Four days before the riot, records indicate the Capitol allegedly was asked if it wanted to request National Guard troops but declined. Yet The Washington Post and PolitiFact have insisted this is false. It would be useful to get the full story on what decisions were made — but House leaders appear to have curtailed inquiries into the failure to properly staff or equip officers at the scene, to erect fencing, or to call for the National Guard after the riot erupted.
This first hearing looked like the uncontested opening statement in a persona non grata proceeding, a hearing designed to denounce or expel an individual. Much of the evidence was designed to show that Trump repeatedly was told that he lost the election and thus had no good faith basis to challenge the election’s certification.

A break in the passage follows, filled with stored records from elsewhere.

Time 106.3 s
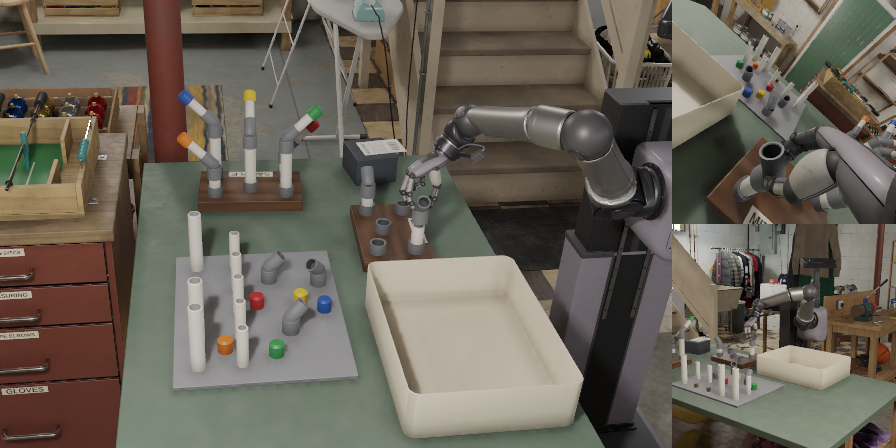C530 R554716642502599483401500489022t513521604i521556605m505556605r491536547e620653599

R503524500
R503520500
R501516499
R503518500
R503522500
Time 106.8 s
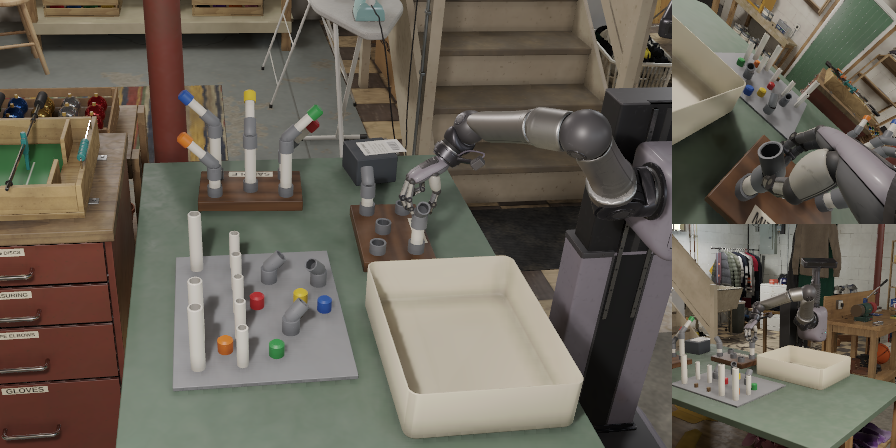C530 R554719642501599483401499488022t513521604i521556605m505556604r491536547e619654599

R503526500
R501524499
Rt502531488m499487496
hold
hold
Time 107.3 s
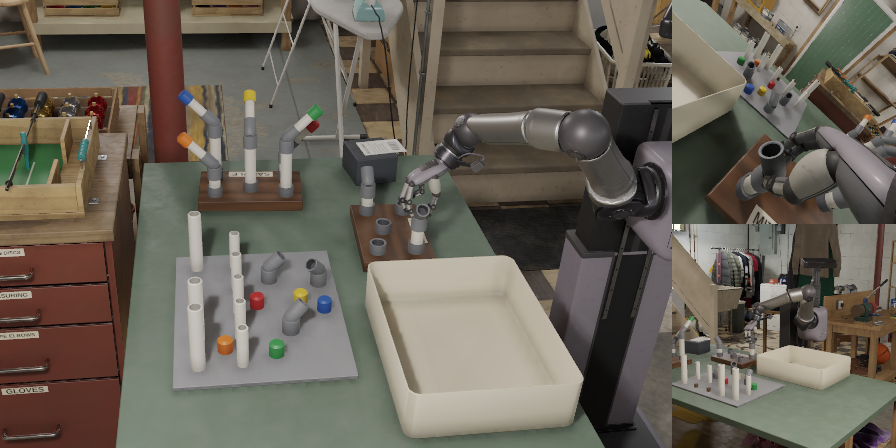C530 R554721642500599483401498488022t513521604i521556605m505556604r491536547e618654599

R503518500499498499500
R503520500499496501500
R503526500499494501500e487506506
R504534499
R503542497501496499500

Well, many of us said exactly that two years ago. Moreover, if the effort is to convict Trump of being a narcissistic or craven person, you hardly need a select committee to make that case to the Democratic base or to much of the rest of America.

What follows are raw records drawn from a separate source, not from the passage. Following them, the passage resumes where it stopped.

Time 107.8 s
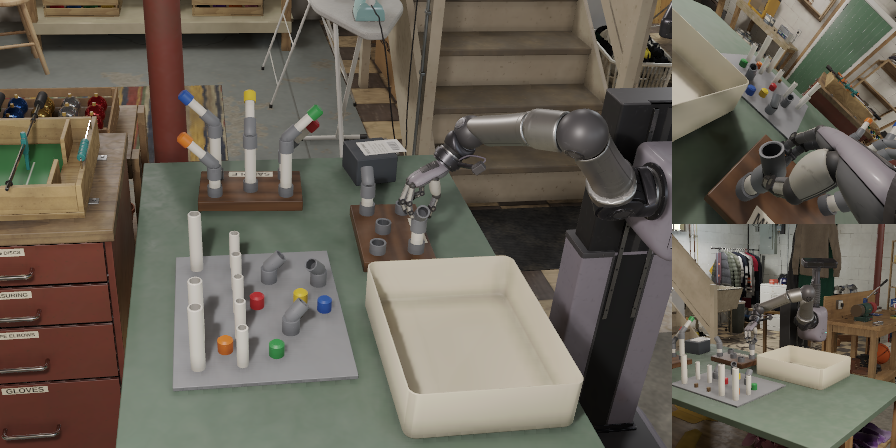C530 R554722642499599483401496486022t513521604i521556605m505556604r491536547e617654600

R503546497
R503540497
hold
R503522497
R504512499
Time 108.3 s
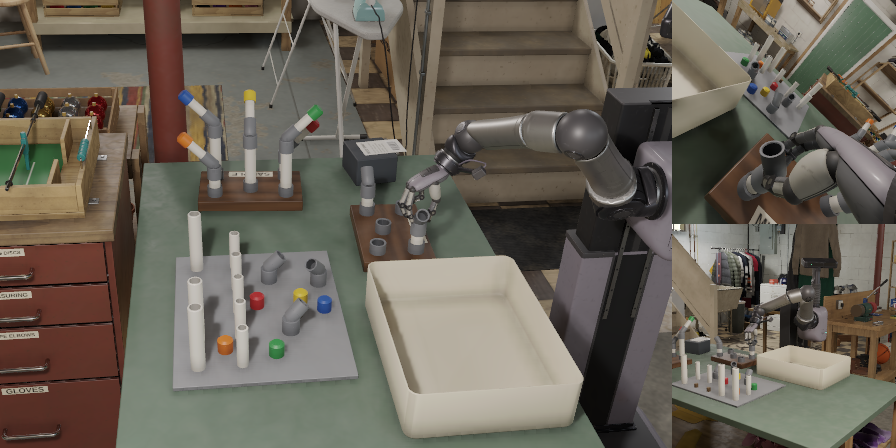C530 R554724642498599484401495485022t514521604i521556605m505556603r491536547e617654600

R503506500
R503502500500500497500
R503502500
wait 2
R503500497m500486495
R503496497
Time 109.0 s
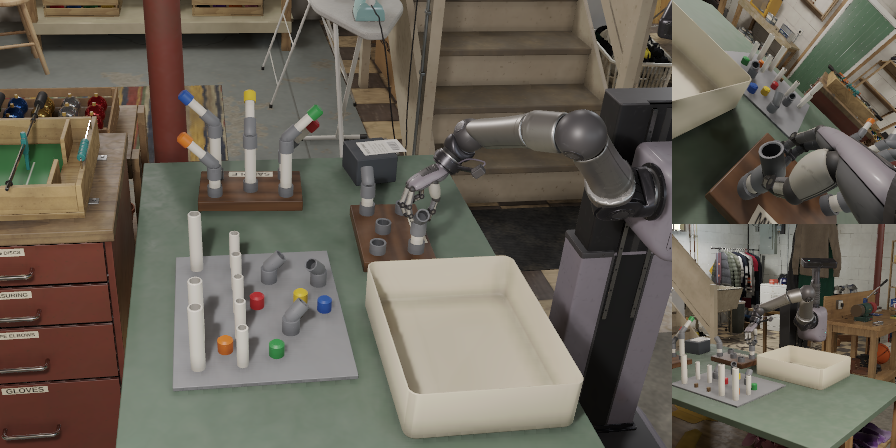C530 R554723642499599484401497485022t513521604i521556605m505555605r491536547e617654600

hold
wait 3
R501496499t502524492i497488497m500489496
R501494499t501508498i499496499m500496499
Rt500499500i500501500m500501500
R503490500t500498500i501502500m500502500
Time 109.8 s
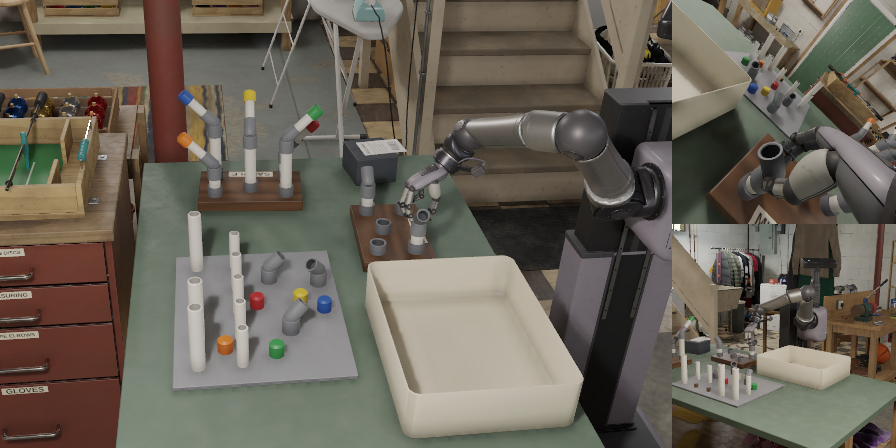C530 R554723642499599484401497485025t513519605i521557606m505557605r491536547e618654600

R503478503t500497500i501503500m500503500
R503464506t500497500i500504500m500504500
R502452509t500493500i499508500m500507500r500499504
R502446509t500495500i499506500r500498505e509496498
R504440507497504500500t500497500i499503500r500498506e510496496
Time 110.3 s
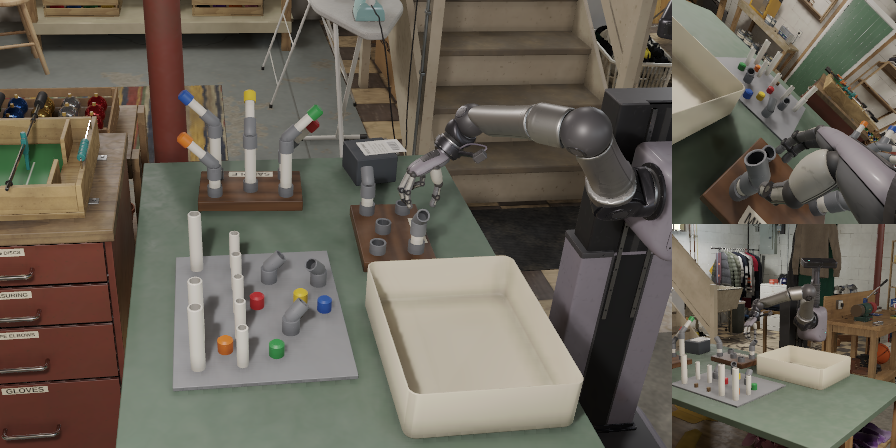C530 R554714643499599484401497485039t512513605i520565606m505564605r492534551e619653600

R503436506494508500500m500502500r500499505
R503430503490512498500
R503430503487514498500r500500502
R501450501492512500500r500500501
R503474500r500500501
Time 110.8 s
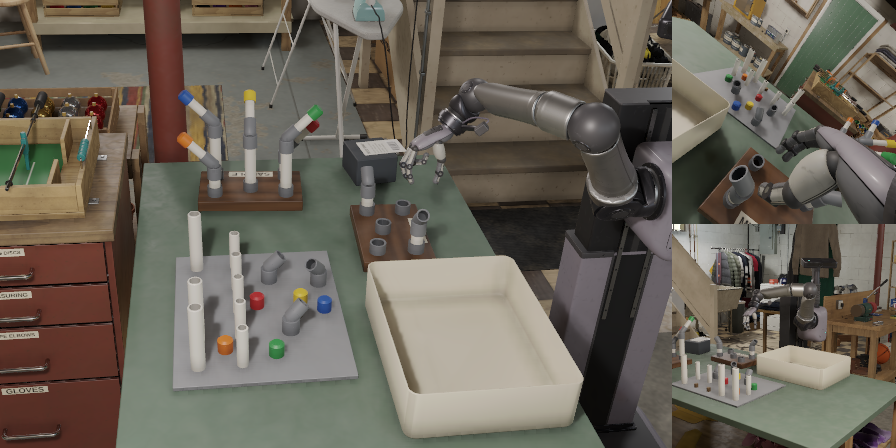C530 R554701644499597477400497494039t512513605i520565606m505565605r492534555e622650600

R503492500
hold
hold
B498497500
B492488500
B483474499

Perhaps the most surprising element in the start of the hearings is the person who was portrayed as the guardian of democracy: former Attorney General William Barr. After Democrats called for Barr to be impeached or even criminally charged, he was shown repeatedly as holding the line against Trump’s claims and demands. For those of us who have defended Barr for years, it was a welcome but weird sight to behold.
There is considerable evidence that Trump’s people planned for a certification challenge, but that was always anticipated. Not long after the election, I wrote about that possibility in what I called the “Death Star strategy.” It is not a crime to plan such a challenge, even without good cause. Without any direct connection to organizing or supporting the ensuing violence, that would remain a moral — not a legal — failure.
Indeed, if opposing views were allowed, then Republicans likely would call for the testimony of committee Chairman Bennie Thompson (D-Miss.), who voted to challenge the certification of the 2004 results of President George W. Bush’s reelection; committee member Jamie Raskin (D-Md.) sought to challenge Trump’s certification in 2016. Both did so under the very law that Trump’s congressional supporters used in 2020. And Pelosi and Senate Judiciary Committee Chairman Dick Durbin (D-Ill.) praised the challengeorganized by then-Sen. Barbara Boxer (D-Calif.) in 2004.
The difference, of course, is that while there were violent protests in 2016 in Washington, there was not a riot that breached the Capitol. Yet, given that history, it was more important than ever for House leaders to reinforce the credibility of this committee by adhering to the long-respected principle of bipartisan appointments.
But this is Speaker Pelosi’s — not Lord Hewart’s — “court,” where the only thing “manifestly and undoubtedly” guaranteed is politics, without the pretense of principle.